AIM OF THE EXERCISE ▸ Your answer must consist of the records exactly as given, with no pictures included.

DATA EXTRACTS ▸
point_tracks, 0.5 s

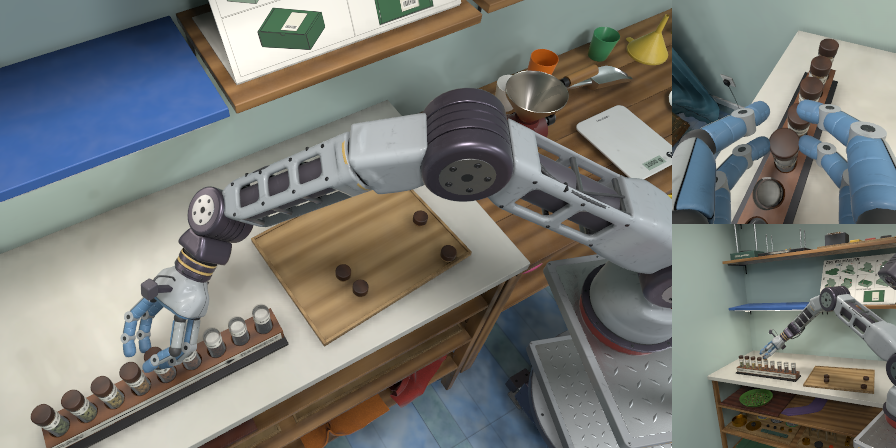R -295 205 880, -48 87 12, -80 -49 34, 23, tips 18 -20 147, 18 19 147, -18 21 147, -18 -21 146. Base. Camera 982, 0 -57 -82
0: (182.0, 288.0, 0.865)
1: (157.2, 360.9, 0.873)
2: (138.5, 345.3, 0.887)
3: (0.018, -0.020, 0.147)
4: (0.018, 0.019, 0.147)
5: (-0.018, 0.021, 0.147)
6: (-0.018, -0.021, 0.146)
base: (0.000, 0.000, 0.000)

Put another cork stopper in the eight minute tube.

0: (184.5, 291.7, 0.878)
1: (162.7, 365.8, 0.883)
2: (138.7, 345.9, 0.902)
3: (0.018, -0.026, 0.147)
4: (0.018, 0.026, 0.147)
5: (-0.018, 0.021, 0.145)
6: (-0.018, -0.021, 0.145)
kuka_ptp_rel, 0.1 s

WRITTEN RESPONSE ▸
point_tracks, 0.5 s

R -295 205 880, -48 87 12, -80 -49 34, 23, tips 18 -20 147, 18 19 147, -18 21 147, -18 -21 146. Base. Camera 982, 0 -57 -82
0: (182.0, 288.0, 0.865)
1: (157.2, 360.9, 0.873)
2: (138.5, 345.3, 0.887)
3: (0.018, -0.020, 0.147)
4: (0.018, 0.019, 0.147)
5: (-0.018, 0.021, 0.147)
6: (-0.018, -0.021, 0.146)
base: (0.000, 0.000, 0.000)

Put another cork stopper in the eight minute tube.

0: (184.5, 291.7, 0.878)
1: (162.7, 365.8, 0.883)
2: (138.7, 345.9, 0.902)
3: (0.018, -0.026, 0.147)
4: (0.018, 0.026, 0.147)
5: (-0.018, 0.021, 0.145)
6: (-0.018, -0.021, 0.145)
kuka_ptp_rel, 0.1 s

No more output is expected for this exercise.